Littérature – Saint-Exupéry et Mermoz, les plumes de la Croix du Sud

Littérature – Saint-Exupéry et Mermoz, les plumes de la Croix du Sud
Photographie : La Croix du Sud, un Latécoère 300, fut le dernier avion de Jean Mermoz, un hydravion avec lequel les pilotes de la jeune Air France acheminaient le courrier jusqu’en Amérique – Source libre

 

“A 10 heures 47 et comme la Croix du Sud se trouvait à 800 kilomètres environ de la côte, le poste de Dakar reçut de l’hydravion ce commencement de message : 

“Coupons moteur arrière droit…”

L’émission s’arrêta net.” 

 

Ça s’est passé le 7 décembre 1936. Ce jour-là, la France perdait son plus bel oiseau et le monde son plus fidèle chevalier.

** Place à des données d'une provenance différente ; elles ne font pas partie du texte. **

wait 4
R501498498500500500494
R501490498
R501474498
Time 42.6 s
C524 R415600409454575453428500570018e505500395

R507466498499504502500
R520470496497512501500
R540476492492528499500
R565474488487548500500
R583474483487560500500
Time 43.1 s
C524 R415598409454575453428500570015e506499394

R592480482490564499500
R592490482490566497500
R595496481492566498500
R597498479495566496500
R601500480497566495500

Joseph Kessel écrira deux ans plus tard ce que ses amis ne voulurent pas croire : à l’aube de ses 35 ans, Mermoz n’était plus. Il donnerait plus tard son nom au lycée français de Buenos Aires, ville dans laquelle il vécut plusieurs années.

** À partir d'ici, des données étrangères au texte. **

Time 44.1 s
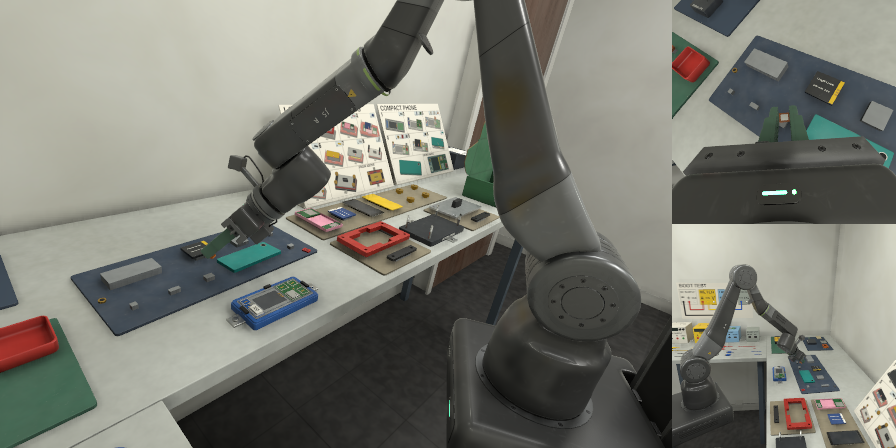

Parti avec son équipage, Jean Mermoz mettait le cap sur l’Océan en direction de Natal, au Brésil. Cette route, celle de l’Amérique du Sud, le jeune pilote l’avait longtemps rêvée. La carte aérienne du continent, il l’a presque dessinée seul, il en aura parcourue tous les chemins, tous les climats, toutes les étoiles. Il a ouvert la voie à l’Aéropostale qui compta parmi elle les pilotes les plus illustres de France, dont cet ami rencontré dans le désert sur la ligne Casablanca-Dakar, un certain Antoine de Saint-Exupéry.

 

La vocation du ciel

Contrairement à Saint-Exupéry, Jean Mermoz découvre sa vocation sur le tard, après s’être rêvé artiste. C’est à l’armée que le jeune homme découvre sa passion pour les avions. Engagé en Syrie, il survole pendant plus d’un an et demi le désert. De retour au pays, sans le sou à Paris où il est seul, Mermoz tente par tous les moyens d’intégrer une compagnie aérienne. Malgré cette période où il connut la faim et la tristesse, il est appelé à la base de Toulouse-Montaudran par la compagnie Latécoère, qui relie Toulouse à Casablanca.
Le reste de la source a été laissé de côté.